El día acomete frente a la isla (y las dudas).
La isla, arquetipo de la distancia,
como las dudas de la desdicha.

El verano y la soledad queman con el sol.
Un verano común, de viento escaso.
Sudor macerado en la premura de un plazo que se agota.
Un verano común, molicie en la ensenada
de cumbias recurrentes.
De pescadores afables,
donde todos (menos nosotros) olvidan el tiempo.
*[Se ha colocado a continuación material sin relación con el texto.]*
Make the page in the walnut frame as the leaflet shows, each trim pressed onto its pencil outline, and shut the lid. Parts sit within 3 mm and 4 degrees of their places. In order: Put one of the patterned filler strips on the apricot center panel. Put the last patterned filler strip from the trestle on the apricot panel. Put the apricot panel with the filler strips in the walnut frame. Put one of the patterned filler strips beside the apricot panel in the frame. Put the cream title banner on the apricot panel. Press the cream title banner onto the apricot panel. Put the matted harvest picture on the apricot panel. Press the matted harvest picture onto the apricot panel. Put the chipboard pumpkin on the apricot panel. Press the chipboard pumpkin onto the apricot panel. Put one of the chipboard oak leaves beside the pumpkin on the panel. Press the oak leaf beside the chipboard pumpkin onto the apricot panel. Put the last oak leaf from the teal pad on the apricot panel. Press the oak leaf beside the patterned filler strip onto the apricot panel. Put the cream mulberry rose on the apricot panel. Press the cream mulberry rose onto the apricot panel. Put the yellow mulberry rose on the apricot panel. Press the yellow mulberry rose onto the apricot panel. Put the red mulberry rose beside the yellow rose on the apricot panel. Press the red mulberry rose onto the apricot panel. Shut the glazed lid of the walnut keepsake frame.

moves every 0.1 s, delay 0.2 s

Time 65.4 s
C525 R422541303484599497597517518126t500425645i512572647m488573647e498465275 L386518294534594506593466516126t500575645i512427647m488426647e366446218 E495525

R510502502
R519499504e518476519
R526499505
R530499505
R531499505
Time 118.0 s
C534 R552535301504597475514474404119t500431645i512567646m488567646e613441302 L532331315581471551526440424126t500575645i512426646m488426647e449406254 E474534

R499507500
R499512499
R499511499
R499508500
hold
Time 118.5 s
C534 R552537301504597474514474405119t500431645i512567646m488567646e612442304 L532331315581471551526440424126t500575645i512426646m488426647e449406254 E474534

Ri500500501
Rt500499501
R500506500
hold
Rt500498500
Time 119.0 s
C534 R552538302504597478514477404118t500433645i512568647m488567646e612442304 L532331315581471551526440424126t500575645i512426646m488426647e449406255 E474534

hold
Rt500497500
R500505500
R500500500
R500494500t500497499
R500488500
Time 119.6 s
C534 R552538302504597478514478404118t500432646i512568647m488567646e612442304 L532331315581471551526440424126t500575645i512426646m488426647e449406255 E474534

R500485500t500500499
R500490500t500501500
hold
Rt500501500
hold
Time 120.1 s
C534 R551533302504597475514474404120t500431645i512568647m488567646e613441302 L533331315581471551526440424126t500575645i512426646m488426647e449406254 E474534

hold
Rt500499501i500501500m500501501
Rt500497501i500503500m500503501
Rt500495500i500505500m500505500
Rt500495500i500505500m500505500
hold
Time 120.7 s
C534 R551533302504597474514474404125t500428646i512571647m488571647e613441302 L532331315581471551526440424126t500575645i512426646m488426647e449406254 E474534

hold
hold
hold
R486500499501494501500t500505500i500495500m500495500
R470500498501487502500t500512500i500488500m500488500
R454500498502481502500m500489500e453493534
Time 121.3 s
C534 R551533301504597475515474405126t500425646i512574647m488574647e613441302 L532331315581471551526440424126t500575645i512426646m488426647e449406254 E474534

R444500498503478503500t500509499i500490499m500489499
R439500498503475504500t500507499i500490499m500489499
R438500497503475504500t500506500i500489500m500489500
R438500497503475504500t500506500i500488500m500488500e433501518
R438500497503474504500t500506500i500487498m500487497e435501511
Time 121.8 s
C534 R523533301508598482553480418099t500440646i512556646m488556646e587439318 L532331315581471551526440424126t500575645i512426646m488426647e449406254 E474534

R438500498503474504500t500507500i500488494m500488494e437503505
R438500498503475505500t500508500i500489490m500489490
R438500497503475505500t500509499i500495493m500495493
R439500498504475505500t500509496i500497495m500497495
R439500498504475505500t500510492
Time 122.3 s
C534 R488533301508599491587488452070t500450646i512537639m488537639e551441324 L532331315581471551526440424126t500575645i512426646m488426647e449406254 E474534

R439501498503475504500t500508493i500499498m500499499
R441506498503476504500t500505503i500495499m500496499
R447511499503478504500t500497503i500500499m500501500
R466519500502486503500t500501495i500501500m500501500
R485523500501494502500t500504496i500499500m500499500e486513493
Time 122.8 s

A mediodía los aromas a pescado asaltan el pueblo.
Sudado de pescado con arroz blanco, ceviche fresco y helado.
Somos dos modestos comensales.
Y después, otra vez a la playa,
a dejarnos envolver por la arenisca salina,
los bostezos del mar
y las contingencias de la carne.

De regreso el camino de fuego y cemento
y el bolero regresan.
No la Obertura de las Hébridas o la Marcha turca,
sino un bolero con aire de balada
que se filtra entre los resquicios de la memoria,
hasta los confines del calendario.
Arde como hierro en la llaga
y la despedida comienza a doler.

Taciturnos doblamos las últimas esquinas,
el tramo interminable.
Repetimos las estrofas del bolero nono,
un Manzanero que deja a expensas del futuro,
sombrío como nuestras sombras.
Un bolero que nos alista para cortarnos.
Un bolero que nos acecha con el futuro,
tristón y lacerante, vago y caprichoso.

Miramos el mar desde la ventana,
sin aliento y sin hambre.
No nos detiene un beso,
no nos convence la cama.
Nuestra carencia es del alma.

Nos atosiga el humo del adiós
como una pipa de agua en Estambul.
Son los cimientos de la distancia,
del calendario y la renuncia.
Y sin renuncia no hay riesgo.
Sin renuncia los sueños se quedan en las almohadas.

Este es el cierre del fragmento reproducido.